2024 was Oye's busiest ever festival weekend.

==Health and participation==
2010 began The Decade of Health and Well Being in the Liverpool region. With this in mind Oyé introduced The Health, Learning, and Participation Zone at the Africa Oyé festival, featuring activities such as:

- African and Caribbean dance workshops by Movema.
- Drumming and Percussion Workshops with local community group Beatlife and Glastonbury's Chai Chapel.
- Guitar Workshops.
- Vocal coaching.
- Capoeira Brazilian Martial Arts performances and demonstrations.
- A mobile climbing wall.
- Holistic therapies.
- African massages.
- Info stalls about health and well-being.

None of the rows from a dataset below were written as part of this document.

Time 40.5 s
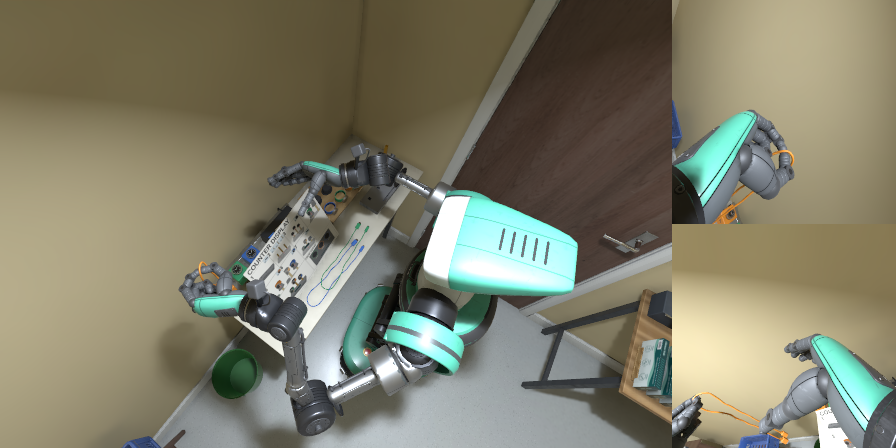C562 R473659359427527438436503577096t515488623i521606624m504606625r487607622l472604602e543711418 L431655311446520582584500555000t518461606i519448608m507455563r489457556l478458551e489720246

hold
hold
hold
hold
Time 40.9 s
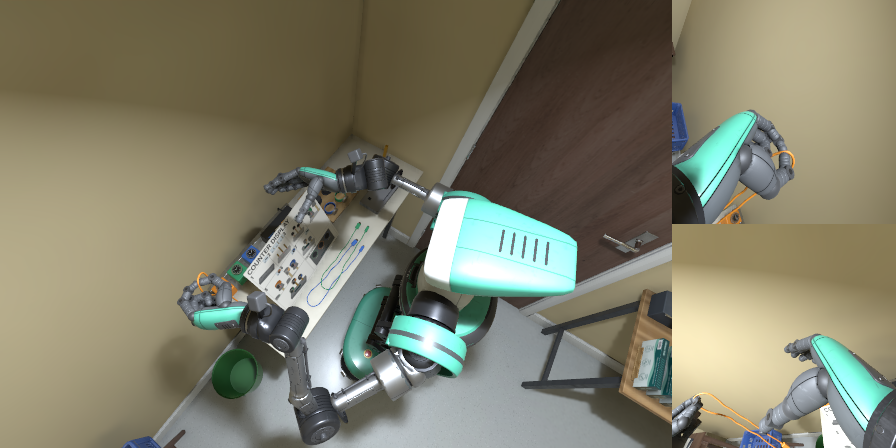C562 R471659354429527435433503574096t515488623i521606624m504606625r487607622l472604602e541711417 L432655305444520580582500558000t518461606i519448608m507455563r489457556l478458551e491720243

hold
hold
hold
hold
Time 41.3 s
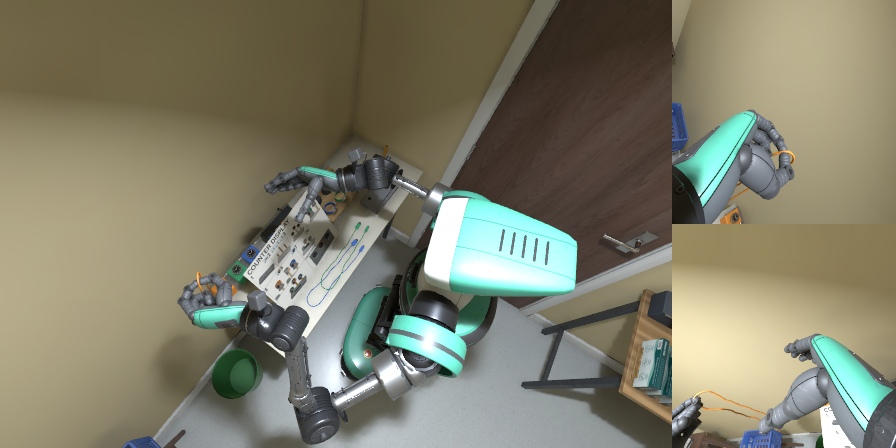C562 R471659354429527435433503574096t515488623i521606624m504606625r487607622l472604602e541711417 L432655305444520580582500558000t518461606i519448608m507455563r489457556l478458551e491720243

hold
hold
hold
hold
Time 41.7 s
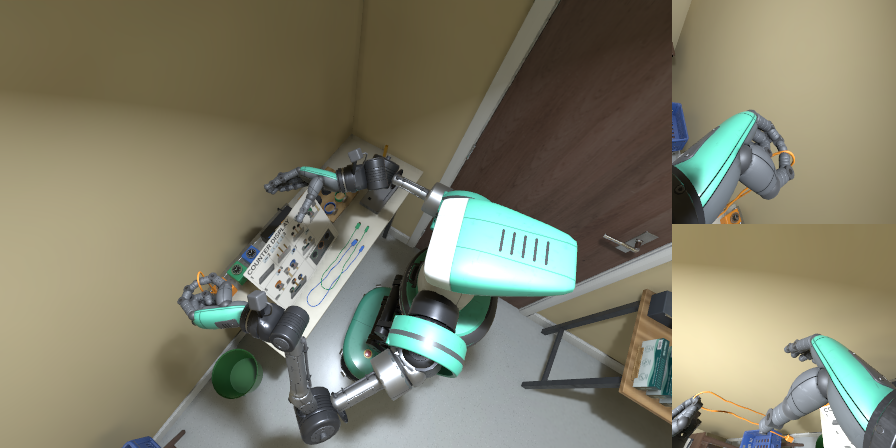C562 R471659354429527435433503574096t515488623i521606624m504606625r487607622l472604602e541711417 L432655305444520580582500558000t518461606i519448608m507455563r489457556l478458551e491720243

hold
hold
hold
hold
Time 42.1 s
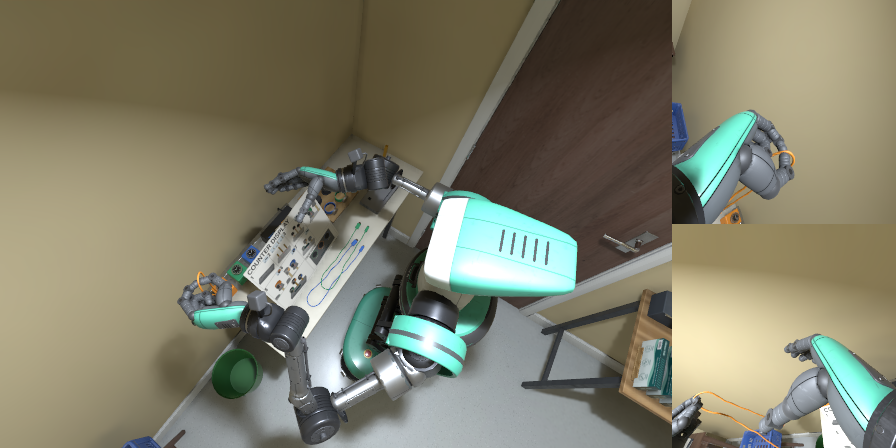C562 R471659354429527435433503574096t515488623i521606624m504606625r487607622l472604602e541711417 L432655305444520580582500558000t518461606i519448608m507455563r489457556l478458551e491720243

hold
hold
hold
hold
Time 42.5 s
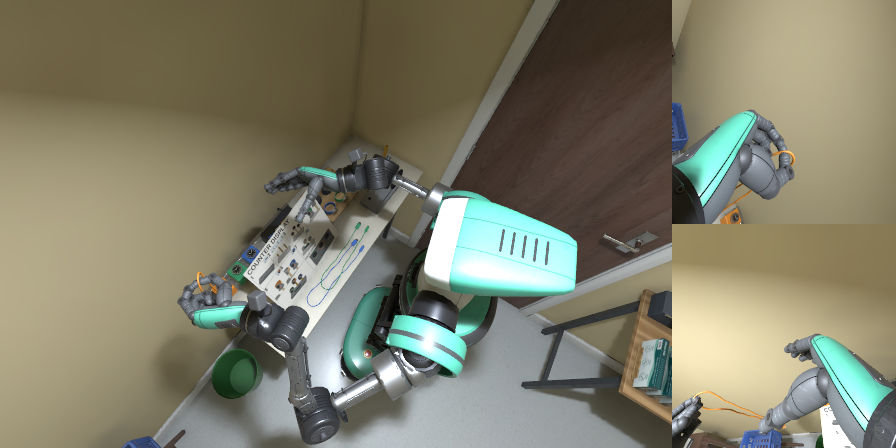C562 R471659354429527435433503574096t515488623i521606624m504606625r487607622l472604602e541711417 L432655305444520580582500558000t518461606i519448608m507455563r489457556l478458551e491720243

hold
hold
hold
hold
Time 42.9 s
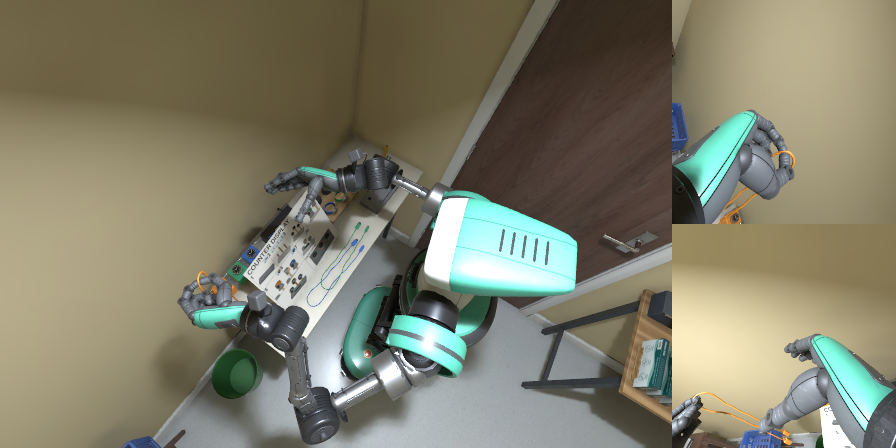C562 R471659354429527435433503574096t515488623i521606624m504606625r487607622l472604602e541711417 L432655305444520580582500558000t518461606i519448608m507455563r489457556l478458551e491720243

These additions remained in place for each festival thereafter. These events take place in a designated area of the festival, with its own PA system, marquee(s), performance area, platforms and risers for public viewing and participation.

2020 saw the 10 year anniversary of The Decade of Health and Well Being.

== The Oyé Village ==
The Oyé Village is a phrase used to collectively describe the growing number of stalls at the festival. With over 100 stalls, it features food, arts and crafts from around the world, plus children's entertainment drum workshops, funfair bouncy castles and face painting, and The Oyé Inn; Oye's on site bar, as well as the Oye Active Zone.

==Notable artists==

- Freddie McGregor
- Frankie Paul
- Andrew Tosh
- Michael Rose (Mykal Rose)
- Femi Kuti
- Baaba Maal
- Rebecca Malope
- Habib Koite
- The Morgan Family Heritage
- The Soul Brothers
- Thomas Mapfumo
- Luciano
- The Gangbé Brass Band
- Tiken Jah Fakoly
- La Excelencia
- Culture
- Misty in Roots
- Kanda Bongo Man
- Marcia Griffiths
- Fatoumata Diawara
- Tinariwen
- Osibisa
- Bonga
- Pat Thomas and Kwashibu Area Band
- Max Romeo
- Andy Palacio
- Akala
- Horace Andy
- Wesli
- Jah9 and The Dub Treatment
- Rocky Dawuni
- Inner Circle
- Lura
- Oumou Sangare
- Fuse ODG
- Julian Marley
- Les Amazones d'Afrique

==Press and awards==
Africa Oyé has appeared in The Times' top 50 UK Festivals, Songlines' Top UK Summer Festivals for the past 10 years and the Telegraph's 100 Best Festivals in Britain 2011. Oyé has also been shortlisted for Best Medium Sized Festival in 2011, 2013, 2015, 2018 and 2019 at the UK Festival awards, been nominated for ‘The Grass Roots Festival Award’, ‘Family Festival Award’, and the all-important ‘Best Toilets’ at the UK Festival Awards 2010. Paul Duhaney, Director of Oyé, won the Merseyside Black Achiever award in 2010. In 2014, the festival won the 'Inspiration Award 2014' from GIT [Getintothis]. More recently the festival has been nominated for a 'Merseyside Tourism Award' and 'Northern Soul Award' in 2018. In 2019, the festival won 'People's Choice Award 2019', 'International Reach Award 2019', and 'Improving Community Cohesion Award 2019' at the Liverpool City Region Culture & Creativity Awards. The chair of the board of trustees for Africa Oyé is Sonia Bassey MBE. In 2022, the festival was shortlisted for 'The Positively Perfect Pivot Award' at the UK Festival Awards. In the same year, the festival was a finalist for the 'Liverpool Echo Community Event of the Year'. In 2023 the festival was again nominated for the 'People's Choice' Award at the LCR Culture & Creativity Awards.

==Oyé touring and trading==
Africa Oyé launched an additional strand of work in April 2009, funded by the Arts Council, called Oyé Touring and Trading. Along with 5 other national organisations (Serious, Punch Records, Joyful Noise, and CMAT) and as part of the Black Routes network, Oyé produced two National tours, and a Learning and Participation Project called The Legacy Roots and Music in Liverpool. The first two tours were with Jamaican Reggae artist Freddie McGregor in June and Odemba OK Jazz All Stars from DR Congo on September 9, 2010, featured To’Mezclao; while 2011 saw several artists take part, including tours with Misty in Roots and Yellowman. Oyé also hosted one-off shows with Wailing Souls and The Mighty Diamonds during the same year. Oyé were also the first to bring Songhoy Blues to the UK on tour in January and February 2015.